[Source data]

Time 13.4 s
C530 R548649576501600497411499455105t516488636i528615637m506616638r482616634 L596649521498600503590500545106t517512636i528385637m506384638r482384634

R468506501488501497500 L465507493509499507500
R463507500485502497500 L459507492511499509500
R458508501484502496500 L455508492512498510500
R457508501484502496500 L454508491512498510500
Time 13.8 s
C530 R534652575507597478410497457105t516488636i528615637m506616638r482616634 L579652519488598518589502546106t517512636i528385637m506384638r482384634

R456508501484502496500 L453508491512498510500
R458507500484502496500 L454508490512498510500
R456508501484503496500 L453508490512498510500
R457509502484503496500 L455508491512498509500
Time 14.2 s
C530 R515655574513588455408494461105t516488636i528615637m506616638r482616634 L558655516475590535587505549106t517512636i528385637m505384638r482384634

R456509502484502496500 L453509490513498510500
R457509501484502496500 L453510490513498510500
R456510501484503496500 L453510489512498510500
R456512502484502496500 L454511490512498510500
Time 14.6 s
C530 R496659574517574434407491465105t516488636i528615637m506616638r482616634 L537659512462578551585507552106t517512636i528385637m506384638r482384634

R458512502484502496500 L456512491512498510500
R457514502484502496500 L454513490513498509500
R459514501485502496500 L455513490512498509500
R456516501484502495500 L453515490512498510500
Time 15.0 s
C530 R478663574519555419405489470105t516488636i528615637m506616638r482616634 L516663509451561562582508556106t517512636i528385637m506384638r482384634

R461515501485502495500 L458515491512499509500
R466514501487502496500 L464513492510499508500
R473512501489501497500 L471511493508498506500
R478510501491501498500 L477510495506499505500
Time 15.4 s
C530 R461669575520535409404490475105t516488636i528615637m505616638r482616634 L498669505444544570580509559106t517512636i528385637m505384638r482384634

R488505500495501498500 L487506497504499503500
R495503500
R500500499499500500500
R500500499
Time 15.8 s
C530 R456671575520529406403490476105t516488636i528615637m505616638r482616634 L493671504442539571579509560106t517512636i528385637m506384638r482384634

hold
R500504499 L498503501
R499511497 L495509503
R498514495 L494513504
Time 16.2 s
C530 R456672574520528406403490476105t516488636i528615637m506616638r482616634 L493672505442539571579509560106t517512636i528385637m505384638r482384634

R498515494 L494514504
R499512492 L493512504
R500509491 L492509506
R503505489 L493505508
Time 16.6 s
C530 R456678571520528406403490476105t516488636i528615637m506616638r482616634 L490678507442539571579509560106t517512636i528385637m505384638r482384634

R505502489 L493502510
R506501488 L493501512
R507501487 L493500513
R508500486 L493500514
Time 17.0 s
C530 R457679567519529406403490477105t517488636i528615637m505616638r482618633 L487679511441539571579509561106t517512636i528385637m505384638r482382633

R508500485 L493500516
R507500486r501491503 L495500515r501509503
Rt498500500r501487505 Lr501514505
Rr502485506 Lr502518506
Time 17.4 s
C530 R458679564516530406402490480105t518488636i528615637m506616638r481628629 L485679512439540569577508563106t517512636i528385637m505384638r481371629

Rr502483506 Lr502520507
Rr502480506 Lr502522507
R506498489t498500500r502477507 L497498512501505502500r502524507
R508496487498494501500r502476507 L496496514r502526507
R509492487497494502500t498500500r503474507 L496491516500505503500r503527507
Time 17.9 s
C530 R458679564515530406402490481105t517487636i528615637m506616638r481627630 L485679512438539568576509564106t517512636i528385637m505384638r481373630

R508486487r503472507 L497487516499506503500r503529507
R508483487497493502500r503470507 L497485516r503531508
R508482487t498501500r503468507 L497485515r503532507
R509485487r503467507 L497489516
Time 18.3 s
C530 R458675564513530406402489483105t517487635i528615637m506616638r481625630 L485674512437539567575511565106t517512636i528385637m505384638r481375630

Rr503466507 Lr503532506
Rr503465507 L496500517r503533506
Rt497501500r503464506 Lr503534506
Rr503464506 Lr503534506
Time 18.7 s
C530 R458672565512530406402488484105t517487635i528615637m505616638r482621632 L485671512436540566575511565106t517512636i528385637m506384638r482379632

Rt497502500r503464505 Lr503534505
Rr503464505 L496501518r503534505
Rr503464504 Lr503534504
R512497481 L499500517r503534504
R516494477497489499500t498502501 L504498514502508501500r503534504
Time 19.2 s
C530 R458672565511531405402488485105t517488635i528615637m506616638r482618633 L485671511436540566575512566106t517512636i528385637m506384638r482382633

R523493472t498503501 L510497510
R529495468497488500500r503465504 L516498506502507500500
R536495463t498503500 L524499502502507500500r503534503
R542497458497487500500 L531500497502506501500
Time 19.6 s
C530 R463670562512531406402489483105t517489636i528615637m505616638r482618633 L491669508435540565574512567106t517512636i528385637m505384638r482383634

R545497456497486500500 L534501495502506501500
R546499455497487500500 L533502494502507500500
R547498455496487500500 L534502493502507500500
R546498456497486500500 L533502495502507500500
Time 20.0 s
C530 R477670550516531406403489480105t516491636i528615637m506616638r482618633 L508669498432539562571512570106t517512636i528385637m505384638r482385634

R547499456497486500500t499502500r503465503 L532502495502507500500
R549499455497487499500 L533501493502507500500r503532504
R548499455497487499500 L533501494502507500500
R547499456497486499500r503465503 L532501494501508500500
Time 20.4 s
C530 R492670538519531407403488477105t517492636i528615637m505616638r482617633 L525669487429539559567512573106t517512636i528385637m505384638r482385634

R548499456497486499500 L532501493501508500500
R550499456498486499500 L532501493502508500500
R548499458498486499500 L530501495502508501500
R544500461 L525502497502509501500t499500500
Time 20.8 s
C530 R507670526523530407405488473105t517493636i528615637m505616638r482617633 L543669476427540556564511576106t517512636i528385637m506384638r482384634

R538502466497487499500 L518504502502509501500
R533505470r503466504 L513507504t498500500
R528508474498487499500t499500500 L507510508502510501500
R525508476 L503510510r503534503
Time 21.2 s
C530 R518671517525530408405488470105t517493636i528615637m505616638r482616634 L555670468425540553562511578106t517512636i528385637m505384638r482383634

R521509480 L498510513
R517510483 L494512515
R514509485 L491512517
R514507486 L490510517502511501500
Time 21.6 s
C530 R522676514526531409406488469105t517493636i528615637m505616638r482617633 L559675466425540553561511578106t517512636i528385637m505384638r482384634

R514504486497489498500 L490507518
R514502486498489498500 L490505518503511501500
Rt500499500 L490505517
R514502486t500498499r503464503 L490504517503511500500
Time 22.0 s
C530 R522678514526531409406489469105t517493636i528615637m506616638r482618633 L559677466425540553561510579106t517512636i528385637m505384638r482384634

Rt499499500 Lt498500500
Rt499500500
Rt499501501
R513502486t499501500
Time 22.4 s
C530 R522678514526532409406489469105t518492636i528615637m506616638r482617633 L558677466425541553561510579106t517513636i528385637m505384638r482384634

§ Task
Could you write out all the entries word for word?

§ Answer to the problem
Time 13.4 s
C530 R548649576501600497411499455105t516488636i528615637m506616638r482616634 L596649521498600503590500545106t517512636i528385637m506384638r482384634

R468506501488501497500 L465507493509499507500
R463507500485502497500 L459507492511499509500
R458508501484502496500 L455508492512498510500
R457508501484502496500 L454508491512498510500
Time 13.8 s
C530 R534652575507597478410497457105t516488636i528615637m506616638r482616634 L579652519488598518589502546106t517512636i528385637m506384638r482384634

R456508501484502496500 L453508491512498510500
R458507500484502496500 L454508490512498510500
R456508501484503496500 L453508490512498510500
R457509502484503496500 L455508491512498509500
Time 14.2 s
C530 R515655574513588455408494461105t516488636i528615637m506616638r482616634 L558655516475590535587505549106t517512636i528385637m505384638r482384634

R456509502484502496500 L453509490513498510500
R457509501484502496500 L453510490513498510500
R456510501484503496500 L453510489512498510500
R456512502484502496500 L454511490512498510500
Time 14.6 s
C530 R496659574517574434407491465105t516488636i528615637m506616638r482616634 L537659512462578551585507552106t517512636i528385637m506384638r482384634

R458512502484502496500 L456512491512498510500
R457514502484502496500 L454513490513498509500
R459514501485502496500 L455513490512498509500
R456516501484502495500 L453515490512498510500
Time 15.0 s
C530 R478663574519555419405489470105t516488636i528615637m506616638r482616634 L516663509451561562582508556106t517512636i528385637m506384638r482384634

R461515501485502495500 L458515491512499509500
R466514501487502496500 L464513492510499508500
R473512501489501497500 L471511493508498506500
R478510501491501498500 L477510495506499505500
Time 15.4 s
C530 R461669575520535409404490475105t516488636i528615637m505616638r482616634 L498669505444544570580509559106t517512636i528385637m505384638r482384634

R488505500495501498500 L487506497504499503500
R495503500
R500500499499500500500
R500500499
Time 15.8 s
C530 R456671575520529406403490476105t516488636i528615637m505616638r482616634 L493671504442539571579509560106t517512636i528385637m506384638r482384634

hold
R500504499 L498503501
R499511497 L495509503
R498514495 L494513504
Time 16.2 s
C530 R456672574520528406403490476105t516488636i528615637m506616638r482616634 L493672505442539571579509560106t517512636i528385637m505384638r482384634

R498515494 L494514504
R499512492 L493512504
R500509491 L492509506
R503505489 L493505508
Time 16.6 s
C530 R456678571520528406403490476105t516488636i528615637m506616638r482616634 L490678507442539571579509560106t517512636i528385637m505384638r482384634

R505502489 L493502510
R506501488 L493501512
R507501487 L493500513
R508500486 L493500514
Time 17.0 s
C530 R457679567519529406403490477105t517488636i528615637m505616638r482618633 L487679511441539571579509561106t517512636i528385637m505384638r482382633

R508500485 L493500516
R507500486r501491503 L495500515r501509503
Rt498500500r501487505 Lr501514505
Rr502485506 Lr502518506
Time 17.4 s
C530 R458679564516530406402490480105t518488636i528615637m506616638r481628629 L485679512439540569577508563106t517512636i528385637m505384638r481371629

Rr502483506 Lr502520507
Rr502480506 Lr502522507
R506498489t498500500r502477507 L497498512501505502500r502524507
R508496487498494501500r502476507 L496496514r502526507
R509492487497494502500t498500500r503474507 L496491516500505503500r503527507
Time 17.9 s
C530 R458679564515530406402490481105t517487636i528615637m506616638r481627630 L485679512438539568576509564106t517512636i528385637m505384638r481373630

R508486487r503472507 L497487516499506503500r503529507
R508483487497493502500r503470507 L497485516r503531508
R508482487t498501500r503468507 L497485515r503532507
R509485487r503467507 L497489516
Time 18.3 s
C530 R458675564513530406402489483105t517487635i528615637m506616638r481625630 L485674512437539567575511565106t517512636i528385637m505384638r481375630

Rr503466507 Lr503532506
Rr503465507 L496500517r503533506
Rt497501500r503464506 Lr503534506
Rr503464506 Lr503534506
Time 18.7 s
C530 R458672565512530406402488484105t517487635i528615637m505616638r482621632 L485671512436540566575511565106t517512636i528385637m506384638r482379632

Rt497502500r503464505 Lr503534505
Rr503464505 L496501518r503534505
Rr503464504 Lr503534504
R512497481 L499500517r503534504
R516494477497489499500t498502501 L504498514502508501500r503534504
Time 19.2 s
C530 R458672565511531405402488485105t517488635i528615637m506616638r482618633 L485671511436540566575512566106t517512636i528385637m506384638r482382633

R523493472t498503501 L510497510
R529495468497488500500r503465504 L516498506502507500500
R536495463t498503500 L524499502502507500500r503534503
R542497458497487500500 L531500497502506501500
Time 19.6 s
C530 R463670562512531406402489483105t517489636i528615637m505616638r482618633 L491669508435540565574512567106t517512636i528385637m505384638r482383634

R545497456497486500500 L534501495502506501500
R546499455497487500500 L533502494502507500500
R547498455496487500500 L534502493502507500500
R546498456497486500500 L533502495502507500500
Time 20.0 s
C530 R477670550516531406403489480105t516491636i528615637m506616638r482618633 L508669498432539562571512570106t517512636i528385637m505384638r482385634

R547499456497486500500t499502500r503465503 L532502495502507500500
R549499455497487499500 L533501493502507500500r503532504
R548499455497487499500 L533501494502507500500
R547499456497486499500r503465503 L532501494501508500500
Time 20.4 s
C530 R492670538519531407403488477105t517492636i528615637m505616638r482617633 L525669487429539559567512573106t517512636i528385637m505384638r482385634

R548499456497486499500 L532501493501508500500
R550499456498486499500 L532501493502508500500
R548499458498486499500 L530501495502508501500
R544500461 L525502497502509501500t499500500
Time 20.8 s
C530 R507670526523530407405488473105t517493636i528615637m505616638r482617633 L543669476427540556564511576106t517512636i528385637m506384638r482384634

R538502466497487499500 L518504502502509501500
R533505470r503466504 L513507504t498500500
R528508474498487499500t499500500 L507510508502510501500
R525508476 L503510510r503534503
Time 21.2 s
C530 R518671517525530408405488470105t517493636i528615637m505616638r482616634 L555670468425540553562511578106t517512636i528385637m505384638r482383634

R521509480 L498510513
R517510483 L494512515
R514509485 L491512517
R514507486 L490510517502511501500
Time 21.6 s
C530 R522676514526531409406488469105t517493636i528615637m505616638r482617633 L559675466425540553561511578106t517512636i528385637m505384638r482384634

R514504486497489498500 L490507518
R514502486498489498500 L490505518503511501500
Rt500499500 L490505517
R514502486t500498499r503464503 L490504517503511500500
Time 22.0 s
C530 R522678514526531409406489469105t517493636i528615637m506616638r482618633 L559677466425540553561510579106t517512636i528385637m505384638r482384634

Rt499499500 Lt498500500
Rt499500500
Rt499501501
R513502486t499501500
Time 22.4 s
C530 R522678514526532409406489469105t518492636i528615637m506616638r482617633 L558677466425541553561510579106t517513636i528385637m505384638r482384634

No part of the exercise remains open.